An extension of the contour method is proposed which allows the measurement
of multiple stress components by making multiple cuts. In the traditional
contour method, a specimen is carefully cut in two along a plane using wire
EDM. Residual stresses relax as free surface is created by the cut, and the
relaxed contours of the two opposing surfaces are measured. Then, a
straightforward Finite Element (FE) calculation, in which the opposite of
the measured contour is applied as displacement boundary conditions to the
cut surface in the FE model, reveals the original residual stresses normal
to the cut.
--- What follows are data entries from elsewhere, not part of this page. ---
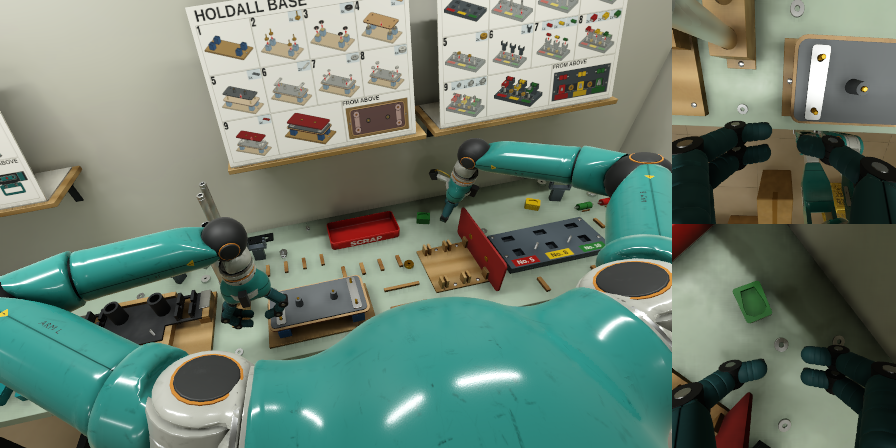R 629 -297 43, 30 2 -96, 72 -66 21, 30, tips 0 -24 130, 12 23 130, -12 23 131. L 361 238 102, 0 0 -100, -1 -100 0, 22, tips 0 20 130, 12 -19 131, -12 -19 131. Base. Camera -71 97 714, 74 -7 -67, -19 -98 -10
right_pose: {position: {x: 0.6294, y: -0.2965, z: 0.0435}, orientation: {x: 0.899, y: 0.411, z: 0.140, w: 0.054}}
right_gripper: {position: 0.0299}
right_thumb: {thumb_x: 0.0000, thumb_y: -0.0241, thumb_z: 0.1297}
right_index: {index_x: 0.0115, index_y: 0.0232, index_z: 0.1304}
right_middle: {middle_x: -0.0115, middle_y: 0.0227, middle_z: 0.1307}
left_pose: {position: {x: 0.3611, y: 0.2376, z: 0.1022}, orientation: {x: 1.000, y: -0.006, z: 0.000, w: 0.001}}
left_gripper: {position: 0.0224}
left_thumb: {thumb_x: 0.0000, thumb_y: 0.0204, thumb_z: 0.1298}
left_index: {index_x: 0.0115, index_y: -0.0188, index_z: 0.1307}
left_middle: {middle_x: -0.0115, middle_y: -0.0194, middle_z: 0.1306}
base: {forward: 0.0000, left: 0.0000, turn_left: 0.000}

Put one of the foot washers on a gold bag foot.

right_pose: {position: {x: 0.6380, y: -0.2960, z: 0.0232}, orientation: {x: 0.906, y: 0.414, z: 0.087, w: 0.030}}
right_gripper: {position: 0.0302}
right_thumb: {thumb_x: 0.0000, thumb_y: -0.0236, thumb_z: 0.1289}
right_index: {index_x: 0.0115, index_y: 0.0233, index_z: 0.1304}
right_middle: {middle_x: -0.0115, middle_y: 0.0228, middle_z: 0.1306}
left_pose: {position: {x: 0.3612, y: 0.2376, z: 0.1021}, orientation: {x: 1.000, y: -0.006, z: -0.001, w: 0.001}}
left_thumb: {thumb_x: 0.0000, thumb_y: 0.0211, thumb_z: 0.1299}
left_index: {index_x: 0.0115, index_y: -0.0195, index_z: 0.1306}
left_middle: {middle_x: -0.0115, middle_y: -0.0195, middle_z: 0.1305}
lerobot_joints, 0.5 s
In the proposed extension of the contour method, a second
(or more) transverse cut is made, and the contours of the new cut surfaces
are measured. Following the same procedure as above, it is possible to
obtain the stress normal to the second cut. These stresses, calculated on
the plane of the second cut, have been affected by the first cut. Then a
simple inverse reconstruction gives the original stresses on the plane of
the subsequent cuts, removing the effect of the first cut. In order to
validate the method, an experimental test on a quenched plate of HSLA steel
was carried out.
Repeatable Technique for Inducing Known Residual Stresses in Titanium Bars
Jahan Rasty, Texas Tech University, TX.
The objective of this research was to develop a repeatable technique for
inducing a known Residual Stress (RS) field in titanium bars. In addition,
it was sought to determine the accuracy of different RS measurement techniques
in predicting the magnitude and distribution of the RS field in titanium bars.
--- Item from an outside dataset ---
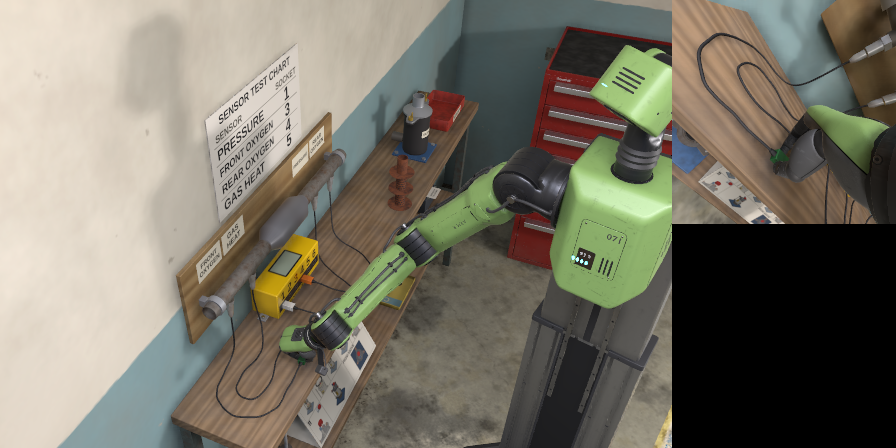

Above objectives were accomplished by plastic bending of titanium bars employing
a four-point bend fixture. The magnitude and distribution of the RS field in
bent bars was determined via elasto-plastic Finite Element Analysis (FEA) of the
four-point bending process. Bent titanium samples were then distributed to
various independent RS testing facilities, where the residual stress profile in
the samples was measured and reported back to us. The reported results were
generally in line with the residual stress profile obtained through FEA, in turn
verifying the repeatability of the method used for creation of samples with a
known residual stress profile. Further, the results indicate that all RS
measurement techniques involved in this round-robin study were capable of
measuring the residual stress profile accurately, despite some inconsistency
among labs employing the X-ray diffraction method.
Residual
Stress Measurement Using the Contour and the Sectioning Methods:
Application to MIG and FSW Joints
(POSTER)
V. Richter-Trummer, S. M. O. Tavares,
P. M. G. P. Moreira, P. M. S. T. de Castro.
IDMEC, Faculdade de Engenharia da Universidade do Porto, Porto, Portugal.
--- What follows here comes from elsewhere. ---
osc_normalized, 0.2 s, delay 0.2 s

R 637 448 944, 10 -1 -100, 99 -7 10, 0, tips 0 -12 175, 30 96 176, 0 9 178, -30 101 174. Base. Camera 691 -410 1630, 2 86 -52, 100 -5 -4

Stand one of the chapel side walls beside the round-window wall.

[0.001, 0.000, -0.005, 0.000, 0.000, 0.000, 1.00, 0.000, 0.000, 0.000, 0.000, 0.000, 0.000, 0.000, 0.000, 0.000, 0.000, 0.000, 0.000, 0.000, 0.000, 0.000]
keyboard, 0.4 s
The longitudinal residual stress distribution in a 6082-T6 Al alloy MIG butt
welded thin plate was determined using the contour method. Although several
geometries havebeen successfully studied with the contour method before, the
authors are not aware of previous attempts to use this method in a long narrow
section as in the present case. Validation was done using experimental plate
surface measurements obtained using the established sectioning technique.
Additionally the results were compared with predictions obtained using the
CEGB-R6 procedure. The measured residual stress data was used in fatigue crack
growth simulations in order to compare the behavior of the analyzed plate with
and without residual stress. The detrimental effect of residual stresses on
fatigue life is shown. Finally the sectioning technique was also applied to a
friction stir welded (FSW) plate so that an approximate residual stress
distribution could be obtained. A qualitative comparison between the residual
stresses introduced by both welding methods was performed.